I did not know Nora Miller. Yet despite this fact, this past week has been extremely difficult for me to concentrate on work I feel like I have been more personally affected by her death than Johanna’s two years ago. Suicide feels more personal than murder and although no student was also placed at risk by her death, it should make us all take a step back at our lives and our friends and think about what could’ve caused a person to take such a drastic step. When we first found out about Nora, there was little information dispersed. Over the course of the day, more information was leaked until we had a pretty good understanding of what had happened before the University was able to tell us her name.
Is suicide embarrassing for a university? Probably. But this does not mean that we should be so quick to move on from her death. After a brief email from President Roth and a moment of silence Tuesday night for those in mourning, it has been like the entire campus has moved on already. Classes have not stopped, homework has not been postponed, drop/add week has continued. The student body deserves a collective day of rest to be able to process what has happened and think about how we are all personally dealing with Nora’s death.. Instead, we have been forced to move on quickly and try to process things in the midst of all of our work.

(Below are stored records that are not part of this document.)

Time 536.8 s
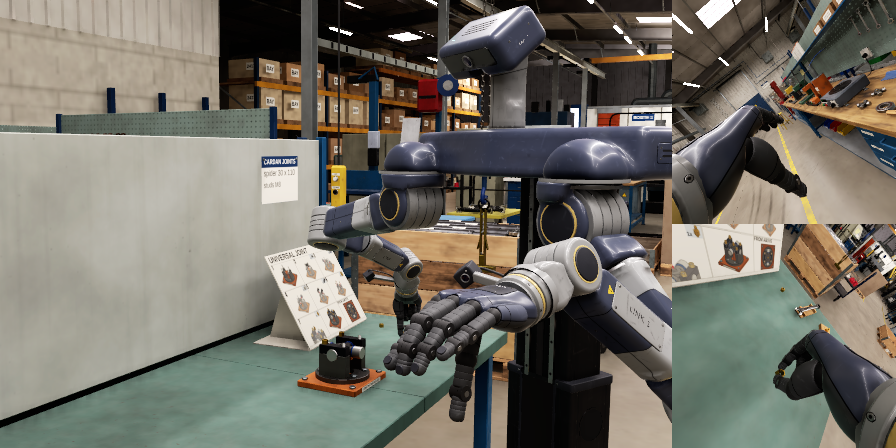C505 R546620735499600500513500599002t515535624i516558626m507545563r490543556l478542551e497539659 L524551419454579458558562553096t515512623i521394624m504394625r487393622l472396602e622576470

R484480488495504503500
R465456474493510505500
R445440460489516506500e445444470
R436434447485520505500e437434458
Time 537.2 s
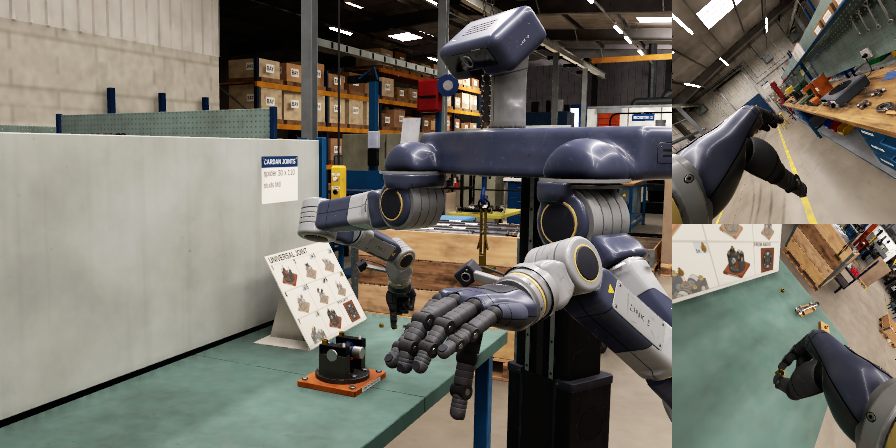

Is a suicide really so different from a murder that we are not able to all pause collectively for a day and reflect on Nora’s life and final choice?
Self-immolation is not a quiet act of suicide; it is clearly an intentional statement. I understand that the University had to respect the parent’s wishes to keep details about Nora and her death private, but when a suicide occurs in such a public way on campus property, it is the student body’s right to be able to mourn publically and to be given time to process and think about what has happened.